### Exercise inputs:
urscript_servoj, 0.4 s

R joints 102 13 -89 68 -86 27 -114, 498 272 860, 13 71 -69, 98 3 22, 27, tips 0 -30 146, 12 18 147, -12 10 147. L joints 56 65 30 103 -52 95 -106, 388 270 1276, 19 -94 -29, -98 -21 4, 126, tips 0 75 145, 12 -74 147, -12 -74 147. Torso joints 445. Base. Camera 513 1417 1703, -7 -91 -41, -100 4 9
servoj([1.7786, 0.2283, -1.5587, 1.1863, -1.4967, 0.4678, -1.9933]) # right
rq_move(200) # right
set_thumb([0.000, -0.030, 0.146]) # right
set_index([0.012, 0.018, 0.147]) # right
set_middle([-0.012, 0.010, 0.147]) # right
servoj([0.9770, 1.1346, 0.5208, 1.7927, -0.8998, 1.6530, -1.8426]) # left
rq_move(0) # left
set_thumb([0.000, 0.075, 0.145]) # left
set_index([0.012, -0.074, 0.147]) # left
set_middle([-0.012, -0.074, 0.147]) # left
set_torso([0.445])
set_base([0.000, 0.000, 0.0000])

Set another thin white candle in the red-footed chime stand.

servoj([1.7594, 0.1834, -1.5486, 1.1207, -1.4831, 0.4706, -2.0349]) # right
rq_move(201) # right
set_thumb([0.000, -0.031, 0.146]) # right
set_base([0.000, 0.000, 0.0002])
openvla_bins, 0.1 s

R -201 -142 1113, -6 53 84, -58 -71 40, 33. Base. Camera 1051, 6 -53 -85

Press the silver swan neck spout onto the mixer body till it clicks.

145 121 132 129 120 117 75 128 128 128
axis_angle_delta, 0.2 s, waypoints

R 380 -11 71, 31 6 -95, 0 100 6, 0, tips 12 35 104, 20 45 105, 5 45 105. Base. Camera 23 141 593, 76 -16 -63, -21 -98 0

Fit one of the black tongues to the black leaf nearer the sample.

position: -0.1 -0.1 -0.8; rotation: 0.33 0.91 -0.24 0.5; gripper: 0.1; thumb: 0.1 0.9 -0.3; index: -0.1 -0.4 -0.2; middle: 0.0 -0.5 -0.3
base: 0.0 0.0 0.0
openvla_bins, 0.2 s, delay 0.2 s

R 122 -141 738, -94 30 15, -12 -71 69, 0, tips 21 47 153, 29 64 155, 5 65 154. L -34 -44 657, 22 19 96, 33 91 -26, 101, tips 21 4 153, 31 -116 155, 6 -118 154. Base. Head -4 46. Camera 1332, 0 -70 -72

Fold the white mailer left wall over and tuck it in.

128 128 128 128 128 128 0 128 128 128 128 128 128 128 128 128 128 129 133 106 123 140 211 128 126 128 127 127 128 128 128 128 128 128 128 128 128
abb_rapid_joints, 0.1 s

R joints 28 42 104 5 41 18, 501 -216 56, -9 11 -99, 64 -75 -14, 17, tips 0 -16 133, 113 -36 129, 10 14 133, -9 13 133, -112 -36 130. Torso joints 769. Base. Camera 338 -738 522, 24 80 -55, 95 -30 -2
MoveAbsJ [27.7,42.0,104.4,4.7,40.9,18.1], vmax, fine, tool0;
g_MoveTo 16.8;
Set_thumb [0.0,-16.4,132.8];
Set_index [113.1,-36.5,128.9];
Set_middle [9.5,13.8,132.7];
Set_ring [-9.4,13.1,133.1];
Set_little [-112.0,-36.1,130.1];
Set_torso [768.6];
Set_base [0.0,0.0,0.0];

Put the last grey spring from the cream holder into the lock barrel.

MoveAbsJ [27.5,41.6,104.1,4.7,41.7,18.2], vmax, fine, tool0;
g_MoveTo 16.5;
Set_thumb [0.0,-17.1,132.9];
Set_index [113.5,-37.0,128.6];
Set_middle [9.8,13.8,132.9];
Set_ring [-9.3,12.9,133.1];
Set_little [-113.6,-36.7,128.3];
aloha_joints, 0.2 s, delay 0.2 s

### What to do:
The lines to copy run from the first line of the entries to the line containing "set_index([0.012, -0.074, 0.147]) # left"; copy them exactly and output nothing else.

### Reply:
urscript_servoj, 0.4 s

R joints 102 13 -89 68 -86 27 -114, 498 272 860, 13 71 -69, 98 3 22, 27, tips 0 -30 146, 12 18 147, -12 10 147. L joints 56 65 30 103 -52 95 -106, 388 270 1276, 19 -94 -29, -98 -21 4, 126, tips 0 75 145, 12 -74 147, -12 -74 147. Torso joints 445. Base. Camera 513 1417 1703, -7 -91 -41, -100 4 9
servoj([1.7786, 0.2283, -1.5587, 1.1863, -1.4967, 0.4678, -1.9933]) # right
rq_move(200) # right
set_thumb([0.000, -0.030, 0.146]) # right
set_index([0.012, 0.018, 0.147]) # right
set_middle([-0.012, 0.010, 0.147]) # right
servoj([0.9770, 1.1346, 0.5208, 1.7927, -0.8998, 1.6530, -1.8426]) # left
rq_move(0) # left
set_thumb([0.000, 0.075, 0.145]) # left
set_index([0.012, -0.074, 0.147]) # left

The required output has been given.